A German court on Tuesday convicted a 101-year-old former concentration camp guard of being an accessory to more than 3,500 murders and sentenced him to five years in prison. It was not apparent, however, whether he will serve time.

In Neuruppin state court in eastern Germany, the centenarian was accused of being an accessory to the murder of thousands of Jews and other minorities victimized by the Nazis at the Sachsenhausen concentration camp from 1942 to 1945. He pled his innocence throughout the trial.

As part of his verdict, a judge told the man, “You willingly supported this mass extermination with your activity.”

The judgment was read in a gym in Brandenburg an der Havel, where the man lives.

Widely depicted in the German press as the oldest person to be tried for Nazi crimes, the man, identified only as “Josef S.” because of German privacy laws, denied working at the camp. Prosecutors failed to link him to prisoner deaths directly.

A lawyer for Josef said they would appeal the ruling if authorities attempt to incarcerate him. Trying to do so would require an order by a medical council deeming his health good enough to survive imprisonment.

The head of the German office investigating Nazi-era crimes, Thomas Will, said, “We go by the simple principle that murder does not have a statute of limitations. It is what’s right, and of course, it would have been what was right 70 years ago.”

The office located Josef in 2018 after digging through concentration camp documents that the Soviet army had taken back to Russia.

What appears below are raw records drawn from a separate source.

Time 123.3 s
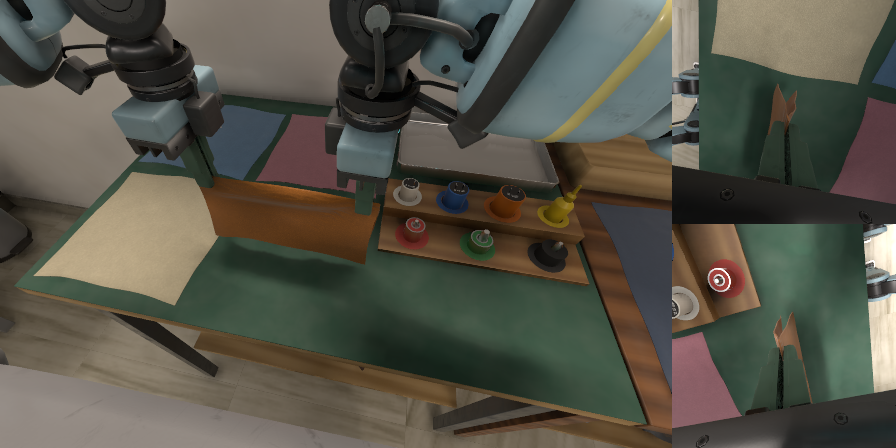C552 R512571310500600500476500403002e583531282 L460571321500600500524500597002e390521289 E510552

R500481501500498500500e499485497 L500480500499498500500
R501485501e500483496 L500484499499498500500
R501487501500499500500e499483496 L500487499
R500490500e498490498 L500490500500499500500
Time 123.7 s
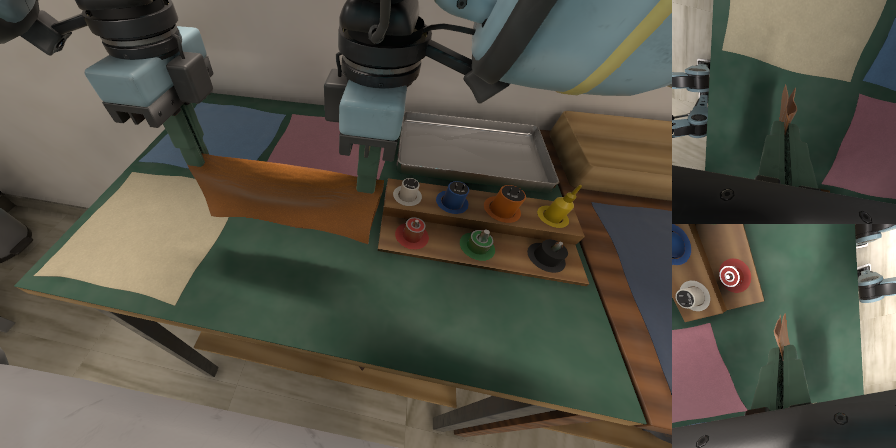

The German government is eager to bring any remaining cases of Nazi crimes to the bench, as the perpetrators are aging and increasingly difficult to find.

In 2011, a German court convicted John Demjanjuk, a 91-year-old accused of being an accessory to 28,000 murders while he was a guard at Sobibor concentration camp in Poland. The ruling set a precedent for cases like that of Josef.

In the northern German town of Itzehoe near the Polish city of Gdansk, a 97-year-old woman is currently on trial for serving as a camp secretary in the Stutthof concentration camp.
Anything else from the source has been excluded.